Also alignment of the incident beam will allow us to re-position the incident beam alignment monitor (i.e. IPPOS and IPANG).
Our plan was to first align the Y arm using the ASS system and then align the Y green light to the Y arm.
++ what I failed ++
First I was trying to measure the spot positions on the MC mirrors to make me sure the beam axis has/hasn't changed.
Also I was going to align the MC suspensions to have nice spot position on each suspension using the MCASS system
because this will help us checking the beam clearance in the Faraday and perhaps re-positioning of the Faraday during the coming vent.
But essentially I failed and eventually gave up because MCASS didn't work. It seems that MCASS needs some modifications in the scripts.
Then, to make me feel better I moved on to the Y arm and beam axis alignment.
++ what I did ++
I tried using C1ASS to align the incident beam and suspensions on the Y arm, but it didn't work.
However the drive signals from ASS and its demodulated signals looked fine. Only the feedback did not work correctly.
Every time I enabled the feedback paths, the arm just lost the lock. Something is wrong in the feedback paths.
Then I started to align the cavity by my hands while looking at the demodulated signal from each LOCKIN module.
I aligned the things until each demodulated signal fluctuates around zero.
At the end the beam spots on the ETMY and ITMY camera looked well-aligned and the transmitted light became larger by a factor of 2ish.
The servos of C1ASS for the Y arm and the beam axis alignments were fixed.
Now we can correctly run the Y arm ASS from the C1IFO_CONFIGURE window as usual.
The sign of some control gains had been flipped for some reasons, so I changed them to the correct signs.
Next : Health-check for the X arm ASS, the loss measurements.
Since we will measure (and hopefully adjust) the spot positions on the MC suspensions prior to the vent, MCASS is necessary for it.
Here is the MCASS status so far:
+ Valera worked on MCASS on the last February, and basically no progress after he left.

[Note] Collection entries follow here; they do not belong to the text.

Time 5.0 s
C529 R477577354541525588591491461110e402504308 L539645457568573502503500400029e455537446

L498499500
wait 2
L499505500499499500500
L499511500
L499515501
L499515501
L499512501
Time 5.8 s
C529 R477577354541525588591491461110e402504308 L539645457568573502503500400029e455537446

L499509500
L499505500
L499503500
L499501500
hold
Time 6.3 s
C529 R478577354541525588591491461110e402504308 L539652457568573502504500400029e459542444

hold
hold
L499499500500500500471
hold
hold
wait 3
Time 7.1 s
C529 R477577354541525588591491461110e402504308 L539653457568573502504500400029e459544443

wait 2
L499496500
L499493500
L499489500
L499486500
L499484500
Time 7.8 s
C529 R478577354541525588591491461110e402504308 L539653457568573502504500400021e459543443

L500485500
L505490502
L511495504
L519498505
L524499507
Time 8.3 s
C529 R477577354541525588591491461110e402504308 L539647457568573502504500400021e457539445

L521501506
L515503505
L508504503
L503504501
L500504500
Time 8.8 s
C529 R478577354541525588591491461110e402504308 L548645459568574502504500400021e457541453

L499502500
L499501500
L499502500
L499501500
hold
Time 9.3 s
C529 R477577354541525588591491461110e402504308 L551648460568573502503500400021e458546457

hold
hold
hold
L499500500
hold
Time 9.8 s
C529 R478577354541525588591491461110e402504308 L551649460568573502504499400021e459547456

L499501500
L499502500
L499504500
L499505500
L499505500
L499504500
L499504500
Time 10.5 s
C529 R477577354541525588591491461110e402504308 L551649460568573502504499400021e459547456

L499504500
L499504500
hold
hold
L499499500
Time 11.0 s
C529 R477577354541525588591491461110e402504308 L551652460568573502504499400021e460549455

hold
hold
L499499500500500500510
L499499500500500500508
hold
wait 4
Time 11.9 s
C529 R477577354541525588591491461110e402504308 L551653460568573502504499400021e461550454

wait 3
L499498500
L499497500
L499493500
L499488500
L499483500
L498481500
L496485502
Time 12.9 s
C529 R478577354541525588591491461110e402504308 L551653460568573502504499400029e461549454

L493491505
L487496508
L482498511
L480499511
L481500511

+ The MCASS model had been completed in C1IOO.mdl.
+ He made some useful scripts, including mcassup, mcassOn/Off, senseMCdecenter, senseMCmirrro and senseMCdofs.
Summary of those scripts can be found in his entry #4355.
+ We haven't closed the MCASS loops.
+ The control filters are still blank.
+ We haven't put any elements on the input and output matrices.
+ Some parameters for the dithering oscillators and demodulation systems were properly set.
So we can get the demodulated signals by simply running mcassUp and mcassOn. (This essentially corresponds to the A2L measurement.)
+ The PIT motions are driven at 10, 11 and 12 Hz for MC1, 2 and 3 respectively. For YAW, the frequencies were chosen to be 11.5, 12.5 and 13.5 Hz.
+ Some medm windows were prepared but not as refined as that of ASS.
+ Valera performed a measurement of the spot positions by using MCASS. The results are summarized in #4660.
+ We made an estimation about the beam clearance on the Faraday based on the measured spot positions (#4674)
So, it seems we should be able to at least measure the spot positions soon by using his scripts.
The X arm ASS was also fixed. So both X and Y arm ASS are now back to normal.
Now we can align the arms any time from the buttons on the C1IFO_CONFIGURE window.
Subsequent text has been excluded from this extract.